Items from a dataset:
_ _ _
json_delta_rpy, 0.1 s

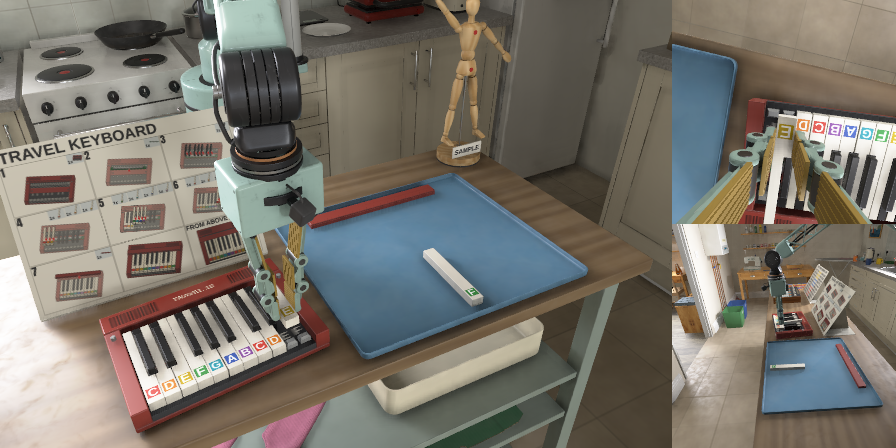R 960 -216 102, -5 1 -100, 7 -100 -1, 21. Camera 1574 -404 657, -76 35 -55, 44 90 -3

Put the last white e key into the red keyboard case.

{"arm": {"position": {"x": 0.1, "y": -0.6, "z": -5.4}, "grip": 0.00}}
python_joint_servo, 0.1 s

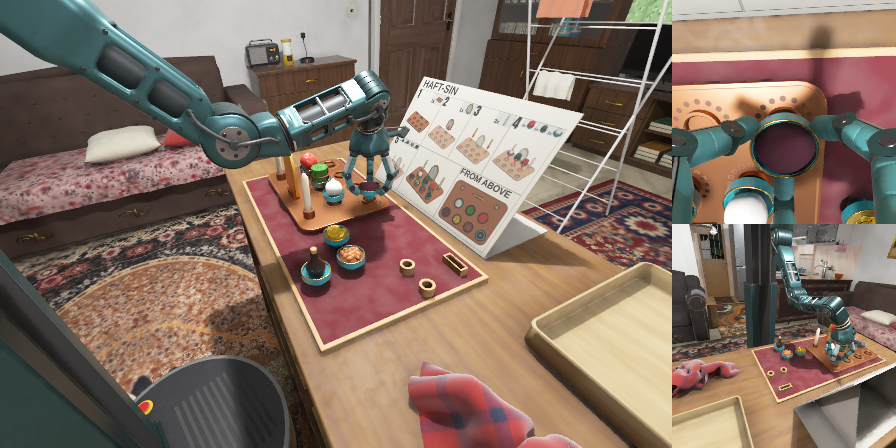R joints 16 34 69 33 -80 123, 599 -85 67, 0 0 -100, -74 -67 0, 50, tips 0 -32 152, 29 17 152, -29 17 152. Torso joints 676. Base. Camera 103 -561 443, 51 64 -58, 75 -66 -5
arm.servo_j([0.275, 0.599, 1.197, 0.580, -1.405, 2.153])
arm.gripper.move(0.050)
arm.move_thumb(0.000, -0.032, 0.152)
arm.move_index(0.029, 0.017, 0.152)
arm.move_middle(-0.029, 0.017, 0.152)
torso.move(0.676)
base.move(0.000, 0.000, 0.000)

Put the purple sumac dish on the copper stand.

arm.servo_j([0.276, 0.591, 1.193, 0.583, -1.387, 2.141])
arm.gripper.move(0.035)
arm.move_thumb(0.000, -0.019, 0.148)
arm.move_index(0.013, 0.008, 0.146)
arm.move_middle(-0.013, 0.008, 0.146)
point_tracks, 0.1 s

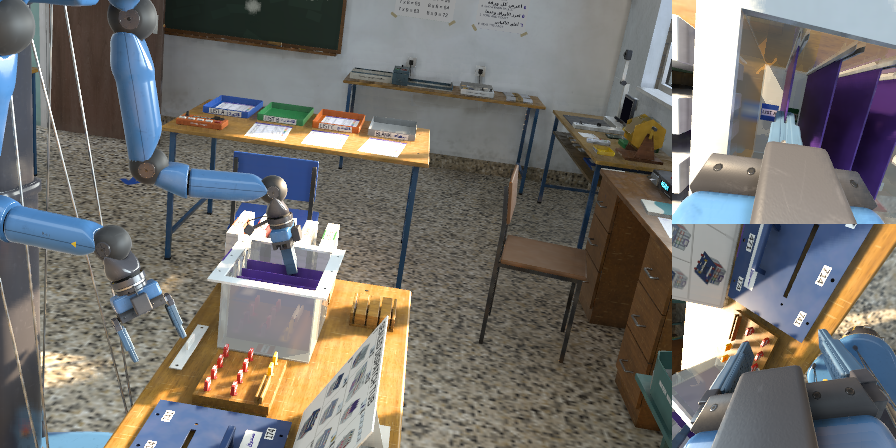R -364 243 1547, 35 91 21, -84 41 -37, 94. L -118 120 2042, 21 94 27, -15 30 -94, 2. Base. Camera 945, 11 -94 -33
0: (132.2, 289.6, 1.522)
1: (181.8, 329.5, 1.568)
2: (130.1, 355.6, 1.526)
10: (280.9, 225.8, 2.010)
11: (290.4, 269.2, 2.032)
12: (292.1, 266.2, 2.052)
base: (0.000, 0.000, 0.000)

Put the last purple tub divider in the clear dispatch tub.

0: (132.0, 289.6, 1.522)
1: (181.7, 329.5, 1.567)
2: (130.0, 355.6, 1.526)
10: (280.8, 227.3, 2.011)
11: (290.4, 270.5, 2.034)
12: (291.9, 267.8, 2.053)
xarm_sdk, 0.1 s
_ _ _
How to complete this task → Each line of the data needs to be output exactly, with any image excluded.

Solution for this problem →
json_delta_rpy, 0.1 s

R 960 -216 102, -5 1 -100, 7 -100 -1, 21. Camera 1574 -404 657, -76 35 -55, 44 90 -3

Put the last white e key into the red keyboard case.

{"arm": {"position": {"x": 0.1, "y": -0.6, "z": -5.4}, "grip": 0.00}}
python_joint_servo, 0.1 s

R joints 16 34 69 33 -80 123, 599 -85 67, 0 0 -100, -74 -67 0, 50, tips 0 -32 152, 29 17 152, -29 17 152. Torso joints 676. Base. Camera 103 -561 443, 51 64 -58, 75 -66 -5
arm.servo_j([0.275, 0.599, 1.197, 0.580, -1.405, 2.153])
arm.gripper.move(0.050)
arm.move_thumb(0.000, -0.032, 0.152)
arm.move_index(0.029, 0.017, 0.152)
arm.move_middle(-0.029, 0.017, 0.152)
torso.move(0.676)
base.move(0.000, 0.000, 0.000)

Put the purple sumac dish on the copper stand.

arm.servo_j([0.276, 0.591, 1.193, 0.583, -1.387, 2.141])
arm.gripper.move(0.035)
arm.move_thumb(0.000, -0.019, 0.148)
arm.move_index(0.013, 0.008, 0.146)
arm.move_middle(-0.013, 0.008, 0.146)
point_tracks, 0.1 s

R -364 243 1547, 35 91 21, -84 41 -37, 94. L -118 120 2042, 21 94 27, -15 30 -94, 2. Base. Camera 945, 11 -94 -33
0: (132.2, 289.6, 1.522)
1: (181.8, 329.5, 1.568)
2: (130.1, 355.6, 1.526)
10: (280.9, 225.8, 2.010)
11: (290.4, 269.2, 2.032)
12: (292.1, 266.2, 2.052)
base: (0.000, 0.000, 0.000)

Put the last purple tub divider in the clear dispatch tub.

0: (132.0, 289.6, 1.522)
1: (181.7, 329.5, 1.567)
2: (130.0, 355.6, 1.526)
10: (280.8, 227.3, 2.011)
11: (290.4, 270.5, 2.034)
12: (291.9, 267.8, 2.053)
xarm_sdk, 0.1 s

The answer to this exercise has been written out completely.